C / asm / long整数 [英] C / asm / long ints
问题描述
前段时间我试图使用C中的
数组来计算大数的阶乘,我在C中写的数组编码的整数arithemetic
非常慢,它将需要几乎一秒的时间来乘以2个数组
编码的整数。我心不在焉地看着C的大型精度库,特别是GMP,但是我无法让它与我的编译器一起运行,
很多时候找不到一些头文件。我很好奇接口C和asm的最佳方式是什么,这样我就可以在asm中编写simmilar库
并在C中使用它。
有什么想法吗?
A while back i tried to calculate factorials of large numbers using
arrays in C, the array encoded integer arithemetic that i wrote in C
was very slow, it would take almost a second to multiply 2 array
encoded integers. resently i looked at large precision libraries for C,
in particular GMP but i was unable to get it to run with my compiler,
aperantly some header files were not found. I was curious what is the
best way to interface C and asm so that i could write simmilar library
in asm and use it in C.
Any ideas?
推荐答案
fermineutron说:
fermineutron said:
一段时间后我试图用C中的
数组来计算大数的阶乘,我在C中写的数组编码整数arithemetic非常慢,它将需要几乎一秒的时间来乘以2个数组
编码的整数。我心不在焉地看着C的大型精度库,特别是GMP,但是我无法让它与我的编译器一起运行,
很多时候找不到一些头文件。我很好奇接口C和asm的最佳方式是什么?这样我就可以在asm中编写simmilar库
并在C.
中使用它
A while back i tried to calculate factorials of large numbers using
arrays in C, the array encoded integer arithemetic that i wrote in C
was very slow, it would take almost a second to multiply 2 array
encoded integers. resently i looked at large precision libraries for C,
in particular GMP but i was unable to get it to run with my compiler,
aperantly some header files were not found. I was curious what is the
best way to interface C and asm so that i could write simmilar library
in asm and use it in C.
汇编语言不是一个魔术棒,你可以挥手将坏算法转换成好的算法。如果你的C程序不够快,你的程序集
语言例程也不太可能足够快。
选择更好的算法。然后在C中实现它们。
-
Richard Heathfield
Usenet是一个奇怪的地方 - dmr 29/7/1999
http://www.cpax.org.uk
电子邮件:rjh在上面的域名(但显然放弃了www)
Assembly language is not a magic wand you can wave to turn bad algorithms
into good ones. If your C routines weren''t quick enough, your assembly
language routines are very unlikely to be quick enough either.
Choose Better Algorithms. Then implement them in C.
--
Richard Heathfield
"Usenet is a strange place" - dmr 29/7/1999
http://www.cpax.org.uk
email: rjh at above domain (but drop the www, obviously)
fermineutron写道:
fermineutron wrote:
一段时间我试图用C中的
数组计算大数的阶乘,我编写的数组编码整数arithemetic在C
非常慢,需要差不多一秒才能乘以2个数组
编码的整数。我心不在焉地看着C的大型精度库,特别是GMP,但是我无法让它与我的编译器一起运行,
很多时候找不到一些头文件。我很好奇接口C和asm的最佳方式是什么,这样我就可以在asm中编写simmilar库
并在C中使用它。
有什么想法吗?
A while back i tried to calculate factorials of large numbers using
arrays in C, the array encoded integer arithemetic that i wrote in C
was very slow, it would take almost a second to multiply 2 array
encoded integers. resently i looked at large precision libraries for C,
in particular GMP but i was unable to get it to run with my compiler,
aperantly some header files were not found. I was curious what is the
best way to interface C and asm so that i could write simmilar library
in asm and use it in C.
Any ideas?
可能更容易弄清楚如何让GMP
在您的系统上运行。值得努力。
It would probably be easier to figure out how to make GMP
work on your system.
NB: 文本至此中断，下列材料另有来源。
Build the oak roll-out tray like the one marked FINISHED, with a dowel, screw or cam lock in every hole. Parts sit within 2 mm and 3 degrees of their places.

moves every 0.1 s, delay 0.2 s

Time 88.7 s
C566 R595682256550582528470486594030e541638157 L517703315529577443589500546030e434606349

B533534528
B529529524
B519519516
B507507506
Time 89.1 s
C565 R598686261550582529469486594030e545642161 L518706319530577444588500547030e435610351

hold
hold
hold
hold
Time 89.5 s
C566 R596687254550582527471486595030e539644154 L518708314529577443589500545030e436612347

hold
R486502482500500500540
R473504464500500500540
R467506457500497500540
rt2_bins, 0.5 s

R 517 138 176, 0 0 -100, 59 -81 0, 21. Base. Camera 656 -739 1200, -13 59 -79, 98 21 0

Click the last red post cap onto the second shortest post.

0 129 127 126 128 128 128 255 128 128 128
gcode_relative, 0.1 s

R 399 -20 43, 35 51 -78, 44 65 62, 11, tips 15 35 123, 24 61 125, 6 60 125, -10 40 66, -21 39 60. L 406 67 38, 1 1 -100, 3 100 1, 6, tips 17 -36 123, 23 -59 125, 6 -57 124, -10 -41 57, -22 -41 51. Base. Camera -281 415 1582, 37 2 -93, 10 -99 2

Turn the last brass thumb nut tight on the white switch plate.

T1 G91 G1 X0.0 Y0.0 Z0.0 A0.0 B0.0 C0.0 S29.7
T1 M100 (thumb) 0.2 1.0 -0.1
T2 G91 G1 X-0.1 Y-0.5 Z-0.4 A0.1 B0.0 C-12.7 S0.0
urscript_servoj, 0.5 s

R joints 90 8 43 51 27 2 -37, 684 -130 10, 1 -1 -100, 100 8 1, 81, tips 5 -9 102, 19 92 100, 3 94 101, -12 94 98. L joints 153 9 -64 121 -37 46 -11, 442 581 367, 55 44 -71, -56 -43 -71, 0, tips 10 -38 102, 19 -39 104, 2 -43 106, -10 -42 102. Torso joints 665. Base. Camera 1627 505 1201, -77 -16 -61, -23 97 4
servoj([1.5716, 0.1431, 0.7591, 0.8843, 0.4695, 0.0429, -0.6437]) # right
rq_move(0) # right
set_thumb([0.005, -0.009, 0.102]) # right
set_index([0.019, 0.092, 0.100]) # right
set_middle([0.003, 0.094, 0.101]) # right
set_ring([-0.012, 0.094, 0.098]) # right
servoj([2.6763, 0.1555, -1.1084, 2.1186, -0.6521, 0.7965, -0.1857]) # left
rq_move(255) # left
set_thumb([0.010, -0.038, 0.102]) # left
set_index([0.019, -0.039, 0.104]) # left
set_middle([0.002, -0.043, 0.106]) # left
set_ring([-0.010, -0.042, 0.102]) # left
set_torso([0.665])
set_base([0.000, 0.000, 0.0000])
And worth the effort.
fermineutron写道:
fermineutron wrote:
一段时间我试图计算在C中使用
数组的大数阶因子,我在C中写的数组编码整数arithemetic
非常慢
A while back i tried to calculate factorials of large numbers using
arrays in C, the array encoded integer arithemetic that i wrote in C
was very slow
您可能可以编写程序集来处理您在
中执行的操作,您的乘法程序慢一点,但我怀疑你是什么
*真正想要的是从更高的数学中借用的东西:FFT的乘法。
http://numbers.computation.free.fr/C...ithms/fft.html
此主题的变体是在各种编程中发现
涉及真正大数字的情况,在你自己的实验中你偶然发现了这个应用程序划伤的痒蟑螂。
如果是n的近似解!在你的应用程序中很有用,
斯特林在18世纪给了我们一些东西,它们在今天的计算中找到各种各样的用途:
http://mathworld.wolfram.com/Stirlin...oximation.html
如果你在大学里学习计算机科学,你会看到
斯特林在第一道离散数学课程中的公式和DFT
(离散傅立叶变换)将在各种算法和自动机课程中回来困扰你几次。 (或者至少它*应该*;
一些学校似乎并没有真正教授计算机科学。)
You probably could write assembly to to the manipulations that you do in
your multiply procedure "a little less slowly", but I suspect what you
*really* want is something borrowed from higher maths: The FFT multiply.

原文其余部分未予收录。